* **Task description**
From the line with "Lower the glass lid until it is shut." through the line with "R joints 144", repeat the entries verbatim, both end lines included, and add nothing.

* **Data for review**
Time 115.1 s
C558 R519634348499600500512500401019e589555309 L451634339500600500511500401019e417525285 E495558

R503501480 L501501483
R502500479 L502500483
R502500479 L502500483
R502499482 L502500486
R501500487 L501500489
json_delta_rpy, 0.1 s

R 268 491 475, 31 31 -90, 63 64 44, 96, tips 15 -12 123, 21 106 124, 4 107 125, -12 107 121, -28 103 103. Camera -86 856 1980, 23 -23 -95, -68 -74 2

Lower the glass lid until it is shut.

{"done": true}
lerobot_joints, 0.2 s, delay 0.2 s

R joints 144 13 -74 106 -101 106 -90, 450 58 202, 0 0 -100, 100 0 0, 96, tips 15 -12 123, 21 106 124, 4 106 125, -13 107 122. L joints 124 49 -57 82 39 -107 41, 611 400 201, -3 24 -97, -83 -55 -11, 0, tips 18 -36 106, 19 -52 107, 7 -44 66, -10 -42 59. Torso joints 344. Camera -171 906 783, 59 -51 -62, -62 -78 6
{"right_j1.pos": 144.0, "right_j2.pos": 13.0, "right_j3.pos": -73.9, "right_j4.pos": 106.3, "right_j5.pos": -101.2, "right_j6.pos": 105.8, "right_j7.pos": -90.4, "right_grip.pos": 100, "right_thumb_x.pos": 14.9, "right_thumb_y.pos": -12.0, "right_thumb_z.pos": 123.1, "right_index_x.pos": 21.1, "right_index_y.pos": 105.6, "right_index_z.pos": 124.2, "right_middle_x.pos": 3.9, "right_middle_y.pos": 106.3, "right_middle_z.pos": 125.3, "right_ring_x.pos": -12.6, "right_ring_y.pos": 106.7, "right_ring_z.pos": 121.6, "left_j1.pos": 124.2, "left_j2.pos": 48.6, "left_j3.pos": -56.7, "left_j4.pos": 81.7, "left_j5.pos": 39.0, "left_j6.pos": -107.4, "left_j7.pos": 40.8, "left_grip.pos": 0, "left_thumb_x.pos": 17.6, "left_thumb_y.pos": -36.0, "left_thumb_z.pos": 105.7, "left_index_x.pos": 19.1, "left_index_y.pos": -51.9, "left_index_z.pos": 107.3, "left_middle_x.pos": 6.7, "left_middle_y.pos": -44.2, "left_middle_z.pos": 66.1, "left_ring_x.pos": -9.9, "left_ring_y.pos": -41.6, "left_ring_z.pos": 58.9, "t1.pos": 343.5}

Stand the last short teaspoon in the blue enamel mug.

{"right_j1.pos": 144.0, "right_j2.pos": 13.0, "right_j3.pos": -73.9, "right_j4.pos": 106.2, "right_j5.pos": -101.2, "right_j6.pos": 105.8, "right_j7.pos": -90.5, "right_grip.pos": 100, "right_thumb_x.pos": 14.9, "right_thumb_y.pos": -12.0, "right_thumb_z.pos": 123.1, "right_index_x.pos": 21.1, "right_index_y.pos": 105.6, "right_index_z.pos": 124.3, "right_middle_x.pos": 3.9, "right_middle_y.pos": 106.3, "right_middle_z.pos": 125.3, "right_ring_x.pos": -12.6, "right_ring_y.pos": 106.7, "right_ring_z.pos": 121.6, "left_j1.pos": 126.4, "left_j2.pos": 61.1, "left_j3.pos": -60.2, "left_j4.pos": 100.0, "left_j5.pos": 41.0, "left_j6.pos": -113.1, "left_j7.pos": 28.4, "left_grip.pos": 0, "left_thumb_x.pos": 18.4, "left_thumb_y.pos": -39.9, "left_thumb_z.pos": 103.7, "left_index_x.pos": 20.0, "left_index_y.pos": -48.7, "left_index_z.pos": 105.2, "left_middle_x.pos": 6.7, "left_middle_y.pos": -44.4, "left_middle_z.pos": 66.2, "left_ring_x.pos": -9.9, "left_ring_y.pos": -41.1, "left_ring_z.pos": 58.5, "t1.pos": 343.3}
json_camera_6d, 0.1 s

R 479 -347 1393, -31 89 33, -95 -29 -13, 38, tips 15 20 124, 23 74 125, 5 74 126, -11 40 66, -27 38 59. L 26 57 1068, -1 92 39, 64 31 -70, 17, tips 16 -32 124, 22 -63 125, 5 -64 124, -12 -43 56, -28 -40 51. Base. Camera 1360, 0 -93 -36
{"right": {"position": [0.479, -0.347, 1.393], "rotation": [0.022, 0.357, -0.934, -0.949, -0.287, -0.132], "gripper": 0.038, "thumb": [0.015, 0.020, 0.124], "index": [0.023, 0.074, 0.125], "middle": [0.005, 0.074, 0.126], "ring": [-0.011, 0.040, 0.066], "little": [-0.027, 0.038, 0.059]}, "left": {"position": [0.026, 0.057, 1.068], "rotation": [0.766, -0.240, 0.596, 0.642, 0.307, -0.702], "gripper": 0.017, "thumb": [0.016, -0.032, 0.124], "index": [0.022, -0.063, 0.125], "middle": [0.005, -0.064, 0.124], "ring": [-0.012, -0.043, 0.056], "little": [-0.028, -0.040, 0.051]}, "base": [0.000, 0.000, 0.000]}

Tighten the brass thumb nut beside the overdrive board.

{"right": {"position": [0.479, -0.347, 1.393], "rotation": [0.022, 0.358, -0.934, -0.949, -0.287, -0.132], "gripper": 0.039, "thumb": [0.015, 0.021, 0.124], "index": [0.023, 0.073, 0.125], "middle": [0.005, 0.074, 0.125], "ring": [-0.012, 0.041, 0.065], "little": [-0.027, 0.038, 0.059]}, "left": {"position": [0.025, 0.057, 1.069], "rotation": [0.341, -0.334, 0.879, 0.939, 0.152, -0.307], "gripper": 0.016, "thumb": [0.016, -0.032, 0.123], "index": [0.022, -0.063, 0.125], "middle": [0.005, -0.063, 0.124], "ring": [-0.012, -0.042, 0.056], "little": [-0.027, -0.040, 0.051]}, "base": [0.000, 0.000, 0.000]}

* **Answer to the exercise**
Lower the glass lid until it is shut.

{"done": true}
lerobot_joints, 0.2 s, delay 0.2 s

R joints 144 13 -74 106 -101 106 -90, 450 58 202, 0 0 -100, 100 0 0, 96, tips 15 -12 123, 21 106 124, 4 106 125, -13 107 122. L joints 124 49 -57 82 39 -107 41, 611 400 201, -3 24 -97, -83 -55 -11, 0, tips 18 -36 106, 19 -52 107, 7 -44 66, -10 -42 59. Torso joints 344. Camera -171 906 783, 59 -51 -62, -62 -78 6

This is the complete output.